Merge pull request #647 from rwightman/more_mlp

rwightman · web-flow · commit cf4ce2f15b9e · 2021-05-19T12:47:12.000-07:00
Add preliminary gMLP and ResMLP impl to Mlp-Mixer
diff --git a/tests/test_models.py b/tests/test_models.py
@@ -15,7 +15,7 @@
     torch._C._jit_set_profiling_mode(False)
 
 # transformer models don't support many of the spatial / feature based model functionalities
-NON_STD_FILTERS = ['vit_*', 'tnt_*', 'pit_*', 'swin_*', 'coat_*', 'cait_*', 'mixer_*']
+NON_STD_FILTERS = ['vit_*', 'tnt_*', 'pit_*', 'swin_*', 'coat_*', 'cait_*', '*mixer_*', 'gmlp_*', 'resmlp_*']
 NUM_NON_STD = len(NON_STD_FILTERS)
 
 # exclude models that cause specific test failures
diff --git a/timm/models/layers/__init__.py b/timm/models/layers/__init__.py
@@ -20,7 +20,7 @@
 from .inplace_abn import InplaceAbn
 from .linear import Linear
 from .mixed_conv2d import MixedConv2d
-from .mlp import Mlp, GluMlp
+from .mlp import Mlp, GluMlp, GatedMlp
 from .norm import GroupNorm
 from .norm_act import BatchNormAct2d, GroupNormAct
 from .padding import get_padding, get_same_padding, pad_same
diff --git a/timm/models/layers/mlp.py b/timm/models/layers/mlp.py
@@ -34,9 +34,10 @@ def __init__(self, in_features, hidden_features=None, out_features=None, act_lay
         super().__init__()
         out_features = out_features or in_features
         hidden_features = hidden_features or in_features
-        self.fc1 = nn.Linear(in_features, hidden_features * 2)
+        assert hidden_features % 2 == 0
+        self.fc1 = nn.Linear(in_features, hidden_features)
         self.act = act_layer()
-        self.fc2 = nn.Linear(hidden_features, out_features)
+        self.fc2 = nn.Linear(hidden_features // 2, out_features)

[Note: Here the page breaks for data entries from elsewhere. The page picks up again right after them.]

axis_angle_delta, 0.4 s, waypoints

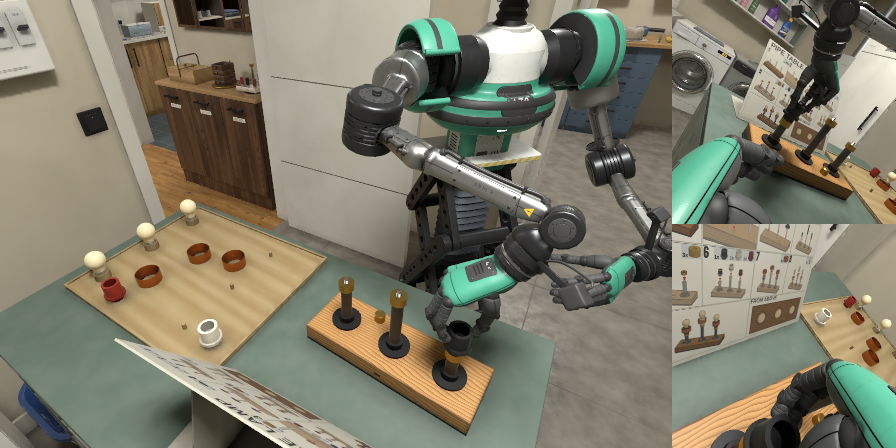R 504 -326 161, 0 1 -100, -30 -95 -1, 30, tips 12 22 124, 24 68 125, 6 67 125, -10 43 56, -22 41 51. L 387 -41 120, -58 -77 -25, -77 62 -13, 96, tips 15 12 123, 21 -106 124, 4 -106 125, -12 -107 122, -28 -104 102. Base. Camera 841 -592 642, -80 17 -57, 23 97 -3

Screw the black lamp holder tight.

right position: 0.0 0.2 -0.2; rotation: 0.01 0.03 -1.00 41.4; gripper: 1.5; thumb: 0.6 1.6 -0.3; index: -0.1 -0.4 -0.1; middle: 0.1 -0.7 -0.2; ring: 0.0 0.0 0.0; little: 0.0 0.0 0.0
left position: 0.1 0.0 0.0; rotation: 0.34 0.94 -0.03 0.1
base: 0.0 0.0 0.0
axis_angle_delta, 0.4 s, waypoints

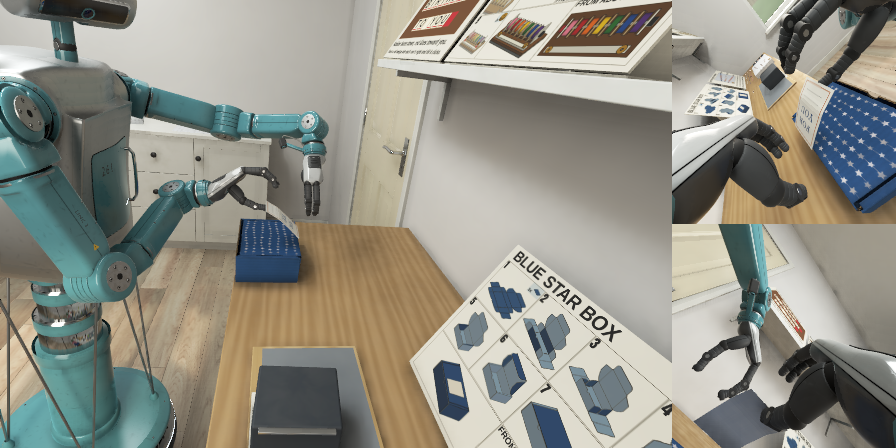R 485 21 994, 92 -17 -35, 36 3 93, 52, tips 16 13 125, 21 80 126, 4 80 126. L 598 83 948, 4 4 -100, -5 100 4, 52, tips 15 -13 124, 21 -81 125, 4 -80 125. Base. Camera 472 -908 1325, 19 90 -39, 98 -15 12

         self.drop = nn.Dropout(drop)
 
     def forward(self, x):
@@ -47,3 +48,32 @@ def forward(self, x):
         x = self.fc2(x)
         x = self.drop(x)
         return x
+
+
+class GatedMlp(nn.Module):
+    """ MLP as used in gMLP
+    """
+    def __init__(self, in_features, hidden_features=None, out_features=None, act_layer=nn.GELU,
+                 gate_layer=None, drop=0.):
+        super().__init__()
+        out_features = out_features or in_features
+        hidden_features = hidden_features or in_features
+        self.fc1 = nn.Linear(in_features, hidden_features)
+        self.act = act_layer()
+        if gate_layer is not None:
+            assert hidden_features % 2 == 0
+            self.gate = gate_layer(hidden_features)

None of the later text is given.